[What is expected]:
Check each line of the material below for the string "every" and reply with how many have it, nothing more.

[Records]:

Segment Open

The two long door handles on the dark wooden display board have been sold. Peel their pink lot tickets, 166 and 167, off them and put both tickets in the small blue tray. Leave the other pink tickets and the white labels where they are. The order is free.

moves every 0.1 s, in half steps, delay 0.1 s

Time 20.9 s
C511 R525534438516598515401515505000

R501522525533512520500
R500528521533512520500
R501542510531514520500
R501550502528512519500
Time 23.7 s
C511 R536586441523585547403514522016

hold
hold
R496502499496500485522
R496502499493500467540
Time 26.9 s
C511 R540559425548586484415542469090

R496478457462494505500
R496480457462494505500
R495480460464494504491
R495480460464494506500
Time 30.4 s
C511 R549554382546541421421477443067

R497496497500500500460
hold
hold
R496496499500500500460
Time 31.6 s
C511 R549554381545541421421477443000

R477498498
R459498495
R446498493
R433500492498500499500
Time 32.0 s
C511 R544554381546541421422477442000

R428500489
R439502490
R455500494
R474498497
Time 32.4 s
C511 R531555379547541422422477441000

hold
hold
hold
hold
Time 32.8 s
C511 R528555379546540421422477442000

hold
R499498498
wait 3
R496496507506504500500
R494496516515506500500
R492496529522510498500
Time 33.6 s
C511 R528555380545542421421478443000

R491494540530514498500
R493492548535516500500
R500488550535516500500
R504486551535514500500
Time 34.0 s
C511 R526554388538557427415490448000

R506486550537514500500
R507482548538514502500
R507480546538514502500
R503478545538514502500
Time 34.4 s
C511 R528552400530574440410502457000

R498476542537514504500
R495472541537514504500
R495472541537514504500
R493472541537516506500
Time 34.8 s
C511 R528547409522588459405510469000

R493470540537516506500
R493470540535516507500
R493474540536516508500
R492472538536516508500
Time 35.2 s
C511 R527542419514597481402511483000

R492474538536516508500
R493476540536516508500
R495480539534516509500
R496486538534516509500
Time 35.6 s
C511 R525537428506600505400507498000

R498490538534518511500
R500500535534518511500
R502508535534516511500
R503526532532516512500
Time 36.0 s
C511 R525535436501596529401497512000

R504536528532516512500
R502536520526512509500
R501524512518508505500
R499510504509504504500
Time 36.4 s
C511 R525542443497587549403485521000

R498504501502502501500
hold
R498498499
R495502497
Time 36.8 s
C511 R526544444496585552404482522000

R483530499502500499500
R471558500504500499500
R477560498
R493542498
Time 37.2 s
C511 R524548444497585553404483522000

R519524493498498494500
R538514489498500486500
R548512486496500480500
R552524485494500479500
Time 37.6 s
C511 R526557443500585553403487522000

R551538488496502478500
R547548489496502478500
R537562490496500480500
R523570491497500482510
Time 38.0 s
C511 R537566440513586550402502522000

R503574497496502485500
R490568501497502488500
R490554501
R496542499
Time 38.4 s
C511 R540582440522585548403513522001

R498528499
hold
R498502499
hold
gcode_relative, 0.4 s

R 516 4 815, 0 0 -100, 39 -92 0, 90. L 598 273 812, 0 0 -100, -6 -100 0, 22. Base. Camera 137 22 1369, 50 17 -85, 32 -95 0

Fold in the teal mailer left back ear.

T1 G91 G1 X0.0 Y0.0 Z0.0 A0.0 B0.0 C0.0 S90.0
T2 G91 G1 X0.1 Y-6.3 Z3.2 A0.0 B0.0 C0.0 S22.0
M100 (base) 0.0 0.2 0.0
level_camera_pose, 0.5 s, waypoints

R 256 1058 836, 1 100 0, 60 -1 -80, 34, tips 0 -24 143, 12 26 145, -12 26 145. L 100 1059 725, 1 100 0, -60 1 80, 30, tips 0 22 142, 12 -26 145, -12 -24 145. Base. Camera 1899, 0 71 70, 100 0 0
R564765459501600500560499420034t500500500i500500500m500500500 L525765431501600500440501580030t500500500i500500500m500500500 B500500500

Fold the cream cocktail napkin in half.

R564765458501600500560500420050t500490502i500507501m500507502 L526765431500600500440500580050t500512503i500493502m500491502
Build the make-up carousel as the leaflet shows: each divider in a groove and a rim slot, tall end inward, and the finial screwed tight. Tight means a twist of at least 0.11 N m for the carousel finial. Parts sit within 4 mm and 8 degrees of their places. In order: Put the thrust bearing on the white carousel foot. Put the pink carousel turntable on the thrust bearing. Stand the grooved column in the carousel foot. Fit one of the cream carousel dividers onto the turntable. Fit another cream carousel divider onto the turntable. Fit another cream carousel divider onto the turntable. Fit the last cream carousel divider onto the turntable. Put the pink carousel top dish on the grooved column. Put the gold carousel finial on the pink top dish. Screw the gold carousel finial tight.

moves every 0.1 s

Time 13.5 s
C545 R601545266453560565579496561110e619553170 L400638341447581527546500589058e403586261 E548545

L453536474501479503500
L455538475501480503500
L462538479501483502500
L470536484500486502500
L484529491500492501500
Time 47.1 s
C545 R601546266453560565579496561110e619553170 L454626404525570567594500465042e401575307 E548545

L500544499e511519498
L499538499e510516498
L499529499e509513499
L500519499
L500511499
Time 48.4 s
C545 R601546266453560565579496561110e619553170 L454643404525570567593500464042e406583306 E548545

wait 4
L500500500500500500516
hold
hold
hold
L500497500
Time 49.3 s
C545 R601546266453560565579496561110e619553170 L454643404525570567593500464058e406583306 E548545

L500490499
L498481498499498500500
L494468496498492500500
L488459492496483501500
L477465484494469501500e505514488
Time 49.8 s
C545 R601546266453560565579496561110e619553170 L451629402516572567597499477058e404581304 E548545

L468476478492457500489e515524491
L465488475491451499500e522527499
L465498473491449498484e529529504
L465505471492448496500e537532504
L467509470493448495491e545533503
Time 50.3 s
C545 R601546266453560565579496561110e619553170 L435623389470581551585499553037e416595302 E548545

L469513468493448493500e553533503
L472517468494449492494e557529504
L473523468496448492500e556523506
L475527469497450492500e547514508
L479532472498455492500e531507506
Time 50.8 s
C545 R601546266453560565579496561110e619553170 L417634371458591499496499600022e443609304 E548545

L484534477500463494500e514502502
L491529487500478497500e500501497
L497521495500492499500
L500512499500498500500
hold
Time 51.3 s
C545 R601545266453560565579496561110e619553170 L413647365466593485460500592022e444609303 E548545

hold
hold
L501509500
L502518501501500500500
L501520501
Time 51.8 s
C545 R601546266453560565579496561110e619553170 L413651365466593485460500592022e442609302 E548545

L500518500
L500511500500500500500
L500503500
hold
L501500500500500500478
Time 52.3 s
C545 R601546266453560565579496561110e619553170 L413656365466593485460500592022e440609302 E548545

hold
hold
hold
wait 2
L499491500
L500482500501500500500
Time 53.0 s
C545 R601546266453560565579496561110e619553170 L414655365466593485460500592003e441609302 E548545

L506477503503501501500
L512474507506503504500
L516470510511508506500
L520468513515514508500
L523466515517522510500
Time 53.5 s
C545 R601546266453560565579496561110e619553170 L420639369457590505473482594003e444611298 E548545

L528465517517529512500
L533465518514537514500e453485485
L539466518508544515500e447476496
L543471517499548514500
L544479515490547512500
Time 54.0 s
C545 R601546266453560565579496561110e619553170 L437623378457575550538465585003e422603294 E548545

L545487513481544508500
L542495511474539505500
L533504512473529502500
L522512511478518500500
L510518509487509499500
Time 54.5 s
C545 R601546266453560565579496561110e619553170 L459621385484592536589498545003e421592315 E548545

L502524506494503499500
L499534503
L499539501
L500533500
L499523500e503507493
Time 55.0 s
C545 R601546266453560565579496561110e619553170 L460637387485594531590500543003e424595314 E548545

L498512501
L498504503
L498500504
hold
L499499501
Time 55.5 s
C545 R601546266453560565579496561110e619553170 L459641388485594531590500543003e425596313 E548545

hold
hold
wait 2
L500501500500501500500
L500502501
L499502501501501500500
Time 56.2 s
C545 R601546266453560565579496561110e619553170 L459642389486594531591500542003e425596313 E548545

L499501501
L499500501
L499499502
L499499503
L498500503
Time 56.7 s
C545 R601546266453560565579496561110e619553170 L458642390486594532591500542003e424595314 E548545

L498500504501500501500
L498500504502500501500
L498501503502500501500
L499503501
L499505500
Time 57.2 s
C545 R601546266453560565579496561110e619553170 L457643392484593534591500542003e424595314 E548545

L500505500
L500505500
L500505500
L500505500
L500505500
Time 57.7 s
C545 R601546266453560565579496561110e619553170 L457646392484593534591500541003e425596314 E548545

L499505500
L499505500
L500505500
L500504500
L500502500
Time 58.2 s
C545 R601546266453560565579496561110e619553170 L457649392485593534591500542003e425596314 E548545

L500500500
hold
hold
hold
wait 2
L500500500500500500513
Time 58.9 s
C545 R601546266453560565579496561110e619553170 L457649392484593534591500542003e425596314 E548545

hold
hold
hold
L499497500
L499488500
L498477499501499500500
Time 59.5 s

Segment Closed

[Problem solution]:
2